I am sure this is a bad idea and definitely the wrong way to go about it, but I don’t see a cvmfs_swissknife command to do this more properly. Ultimately I’ll probably just let the chmod run to completion, but it’d be nice to know if there’s an alternative.
¹ As to how we’ll actually be able to use TB-order files on clients when it’s this slow to read, I haven’t been able to verify yet but I think it won’t be so problematic since these giant files are indexed and the tools that read them perform byte range requests, which CVMFS performs quite well at.
This will only do a chown, correct? I need to do a chmod.
EDIT: saw your edit. I did look at it before to see if I could adapt it to perform a chmod, but under the hood it’s just calling cvmfs_swissknife migrate with its corresponding uid and gid map options, so I’d have to tear apart cvmfs_swissknife migrate itself in order to potentially implement this.

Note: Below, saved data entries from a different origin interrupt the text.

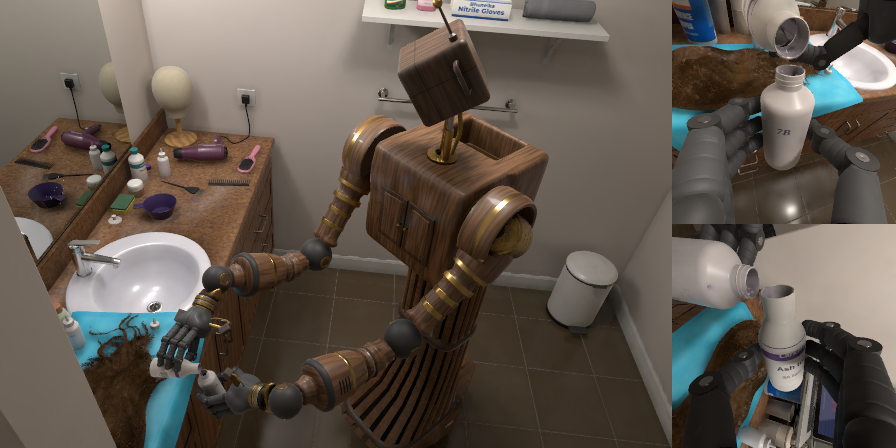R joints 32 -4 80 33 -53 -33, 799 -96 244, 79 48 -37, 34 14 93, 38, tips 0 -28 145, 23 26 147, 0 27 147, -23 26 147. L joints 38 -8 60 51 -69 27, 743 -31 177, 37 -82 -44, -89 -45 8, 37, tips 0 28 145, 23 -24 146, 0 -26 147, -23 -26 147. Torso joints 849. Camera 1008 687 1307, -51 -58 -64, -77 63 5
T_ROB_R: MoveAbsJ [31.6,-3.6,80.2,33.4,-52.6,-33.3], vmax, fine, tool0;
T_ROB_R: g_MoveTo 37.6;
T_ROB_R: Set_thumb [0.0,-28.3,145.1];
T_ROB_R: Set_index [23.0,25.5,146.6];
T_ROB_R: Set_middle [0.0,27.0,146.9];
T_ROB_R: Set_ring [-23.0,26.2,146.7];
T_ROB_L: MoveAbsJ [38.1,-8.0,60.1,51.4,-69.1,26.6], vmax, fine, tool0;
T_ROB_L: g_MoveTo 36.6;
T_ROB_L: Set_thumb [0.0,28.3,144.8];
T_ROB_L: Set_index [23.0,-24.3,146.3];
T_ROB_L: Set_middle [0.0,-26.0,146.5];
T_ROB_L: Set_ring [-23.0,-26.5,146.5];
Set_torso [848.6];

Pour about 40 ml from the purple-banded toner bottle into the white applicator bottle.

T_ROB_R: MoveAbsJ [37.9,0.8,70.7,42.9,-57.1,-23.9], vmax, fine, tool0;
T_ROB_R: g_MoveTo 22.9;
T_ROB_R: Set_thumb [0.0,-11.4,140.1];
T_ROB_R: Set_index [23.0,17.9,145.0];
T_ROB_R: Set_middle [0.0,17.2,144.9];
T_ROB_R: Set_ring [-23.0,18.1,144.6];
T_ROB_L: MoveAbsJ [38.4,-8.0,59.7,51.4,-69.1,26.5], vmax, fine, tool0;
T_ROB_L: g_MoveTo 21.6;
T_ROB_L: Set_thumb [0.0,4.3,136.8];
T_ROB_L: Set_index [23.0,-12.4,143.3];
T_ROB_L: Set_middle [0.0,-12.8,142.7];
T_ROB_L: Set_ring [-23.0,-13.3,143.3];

Probably a lot will depend on the access patterns. If a lot of jobs are reading the same blocks of the files and they don’t read too many GB each, and especially if the reading is spread out over the life of the jobs, it could be OK. If jobs are reading different data or doing only partial sharing that could be a big problem. If there’s partial sharing, the CVMFS external server feature might be the way to go, using caches with high speed file servers the way the OSG Data Federation does it.